Neonatology, or the study and care of newborns, is a relatively young medical specialty. Although its development began in the late 19th century, spurred on by the invention of the incubator, neonatology began to have a huge impact in the 1950s and 60s. Prior to this time, about half of all premature babies did not survive.
Knowledge and understanding of the physiology of the premature baby, and the functioning of immature organs, has since accumulated. With the introduction of neonatal intensive care units (NICUs) in the 1960's and early 1970's, survival rates for premature babies and full term babies born with medical problems began to climb. In Canada, over 95% of all babies admitted to a NICU now survive. Survival statistics are similar for most of the developed world.

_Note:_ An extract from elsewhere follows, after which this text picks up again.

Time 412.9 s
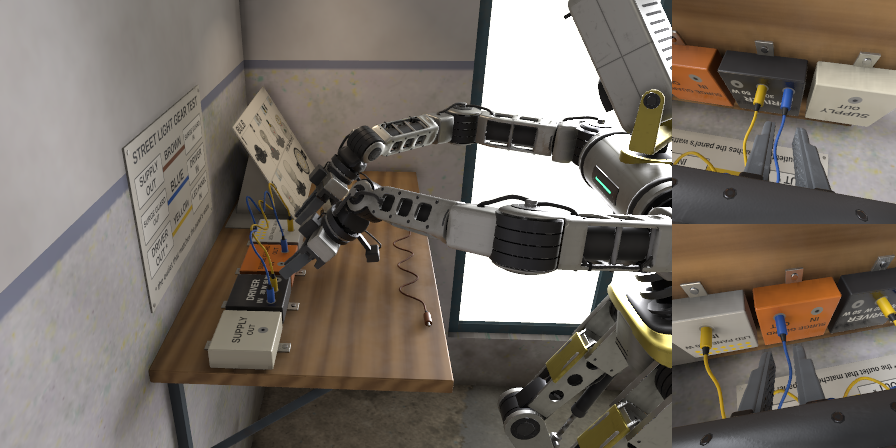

This incredible improvement in survival is due to increased understanding of newborn baby physiology, better management, and application of newer technologies.
Survival and disability
While the vast majority of deaths due to prematurity are now prevented, the survival rate for extremely premature babies, those born at a gestational age of 25 weeks or less, remains at about 50%. In addition, of those extremely premature babies that do survive, about half will have a disability of some kind, many of them severe.
Despite the incredible technological capabilities of the NICU, it must be recognized that there are limits to what can be accomplished. In the case of extremely premature babies, babies born with a very low birth weight, and babies born with certain medical problems, many cannot be saved. Of those who can be saved, some will have developmental problems that will have an important, and perhaps serious, impact upon their quality of life.
Developmental problems originate in the brain and can affect the body and the mind. The severity of developmental problems ranges from mild, perhaps hardly noticeable, to severe, to the point that the child will require constant hands-on support and may not be aware of his surroundings. In many cases, with early intervention and therapy, the impact of developmental problems can be modified and diminished. Developmental problems can affect many functions, including body movement and coordination, hearing, understanding, behaviour, learning, socialization, and emotions. As with most conditions arising as a result of prematurity, the babies born most prematurely or with the lowest birth weights are most at risk for developmental problems.
Limits of neonatal intensive care
In many ways, the NICU represents an attempt to simulate, at least in part, the conditions in the womb in an effort to allow a baby time and the right environment to develop to maturity. But the NICU is only an approximation of the environment of the uterus.
Although neonatal research, technology, and knowledge continue to improve the survival and quality of life of premature babies, no amount of research can guarantee that all premature babies, especially those born at the extreme end of prematurity, will survive or be free of disability. At the same time, the vast majority of babies born at 28 weeks or more will go on to thrive as children.
Confronting poor prospects
Parents with a premature baby facing very poor prospects are often confronted with difficult choices. Many people feel that a certain level of quality of life is more important than simply sustaining life itself. Parents and the health care professionals at the NICU are, at times, forced to make decisions in the face of very poor prospects for a baby.